Book Read Free

Hiroku

Page 21

by Laura Lascarso


  “Yeah, and the things we did…” He shakes his head as though he’d like to erase it from his memory. “I’m not that way, Hiroku.”

  It sounds like he’s trying to convince himself of it. Also, we didn’t do “things” just one “thing,” and I’d already promised never to mention it.

  “Right,” I say, then wonder if Ryan is in denial, and this is his way of dealing with it, by pretending I never existed. Me, the great temptress, the body that everyone wants to fuck. I shouldn’t take it so personally, but it never feels good to get rejected by someone you care about.

  “Well, I’d better get back to my room before they realize I’m gone.” I back away toward the door, determined not to put my own drama on Ryan’s shoulders.

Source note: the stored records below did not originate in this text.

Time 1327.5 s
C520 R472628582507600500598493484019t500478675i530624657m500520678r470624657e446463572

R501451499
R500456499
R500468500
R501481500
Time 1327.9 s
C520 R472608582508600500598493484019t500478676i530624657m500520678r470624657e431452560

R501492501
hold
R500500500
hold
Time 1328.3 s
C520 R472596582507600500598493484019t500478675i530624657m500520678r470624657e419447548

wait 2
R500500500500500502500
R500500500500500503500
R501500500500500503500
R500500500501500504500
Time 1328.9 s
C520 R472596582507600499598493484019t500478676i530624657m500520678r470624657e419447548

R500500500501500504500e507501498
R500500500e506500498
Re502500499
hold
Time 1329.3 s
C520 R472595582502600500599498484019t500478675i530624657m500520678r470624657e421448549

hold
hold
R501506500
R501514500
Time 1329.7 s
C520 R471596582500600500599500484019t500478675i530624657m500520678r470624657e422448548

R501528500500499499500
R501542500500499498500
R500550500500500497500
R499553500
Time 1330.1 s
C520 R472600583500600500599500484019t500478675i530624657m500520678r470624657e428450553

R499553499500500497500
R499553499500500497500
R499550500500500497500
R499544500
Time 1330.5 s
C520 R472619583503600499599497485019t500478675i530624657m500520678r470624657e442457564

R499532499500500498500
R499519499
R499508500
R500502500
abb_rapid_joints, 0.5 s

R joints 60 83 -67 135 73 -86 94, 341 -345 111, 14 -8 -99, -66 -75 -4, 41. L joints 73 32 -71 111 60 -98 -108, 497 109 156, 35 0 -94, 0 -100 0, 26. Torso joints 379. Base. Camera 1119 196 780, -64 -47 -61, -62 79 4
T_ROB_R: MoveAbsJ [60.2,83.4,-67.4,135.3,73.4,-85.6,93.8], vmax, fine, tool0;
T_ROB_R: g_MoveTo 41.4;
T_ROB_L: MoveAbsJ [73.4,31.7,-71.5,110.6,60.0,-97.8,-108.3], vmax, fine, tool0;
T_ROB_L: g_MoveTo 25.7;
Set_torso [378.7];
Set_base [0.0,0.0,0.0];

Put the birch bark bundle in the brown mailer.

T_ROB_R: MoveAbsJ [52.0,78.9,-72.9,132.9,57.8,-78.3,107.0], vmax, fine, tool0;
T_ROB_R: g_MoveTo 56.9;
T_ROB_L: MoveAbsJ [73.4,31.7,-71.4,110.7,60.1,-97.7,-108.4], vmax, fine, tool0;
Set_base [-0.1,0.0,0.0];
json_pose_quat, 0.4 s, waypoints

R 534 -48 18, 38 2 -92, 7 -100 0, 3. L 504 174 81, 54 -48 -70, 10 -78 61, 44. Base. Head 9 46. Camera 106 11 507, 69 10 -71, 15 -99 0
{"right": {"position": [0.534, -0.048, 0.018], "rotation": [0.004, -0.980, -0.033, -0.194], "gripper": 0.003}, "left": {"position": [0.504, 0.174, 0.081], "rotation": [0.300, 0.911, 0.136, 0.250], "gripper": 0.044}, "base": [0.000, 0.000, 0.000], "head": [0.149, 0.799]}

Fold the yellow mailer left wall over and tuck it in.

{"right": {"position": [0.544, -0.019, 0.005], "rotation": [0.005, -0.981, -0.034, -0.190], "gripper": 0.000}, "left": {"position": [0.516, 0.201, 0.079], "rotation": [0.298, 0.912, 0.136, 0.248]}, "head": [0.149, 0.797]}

  “Good luck out there, Hiroku,” Ryan says as his parting words.

  “Yeah, man. You too.”

  Later, alone in my room, I remember when I first came to New Vistas and memorized the sound of Ryan’s snoring as a way to be comforted in this sterile, cold environment. The way in which I latch onto others’ steady ways in an attempt to steady myself. Always relying on someone else to fill in the gaps and make up for my own deficiencies.

  I hope wherever Ryan lands, he finds a way to make peace with himself.

  We live in a culture of vicious shame.

  Ain’t that the truth?

  THEN

  The morning after.

  I could go the rest of my life without experiencing another morning after. That night after Seth struck me, I curled into a ball on the plaid couch in Seth’s rehearsal garage, writhing and moaning from withdrawal. At some point in the early morning, I texted my mom to tell her I was pulling a double at Sam’s Club. I didn’t know what lies I’d have to spin if Seth didn’t show up.

  But he did show, pretty early for him and an hour or so before the band was scheduled to rehearse. He drew up the garage door with a shuddering groan and stood silhouetted by the stark morning light like that time at McKinney Falls when I thought him to be far more benevolent. He came inside and stared down at me, looking more tired than remorseful.

  “I lost my shit.” He sat down next to where I was huddled and placed a hand on my hip.

  It wasn’t even close to an apology, but it was probably as good as I was going to get. I also wasn’t in the position to be making demands.

  “I didn’t fuck him,” I said weakly, angry at myself for feeling the need to explain.

  “I know,” Seth said in a resigned voice. I couldn’t tell if he was more upset that he’d hit me or that his suspicion had proven false.

  Without having to ask, Seth cut up some lines, and I snorted them. The withdrawal subsided almost immediately, and I waited patiently for the high to overcome me. When it did, my blood and bone liquefied, and I faded into the crisscrossing threads of the plaid couch, the place of so much early experimentation by Seth and me in our first golden months together. The great Before.

  Seth left me alone after that; instead doing laundry and tinkering around on his guitar or whatever else he could find to stay occupied, waiting until I had drifted far enough away that I couldn’t help but boomerang back to him.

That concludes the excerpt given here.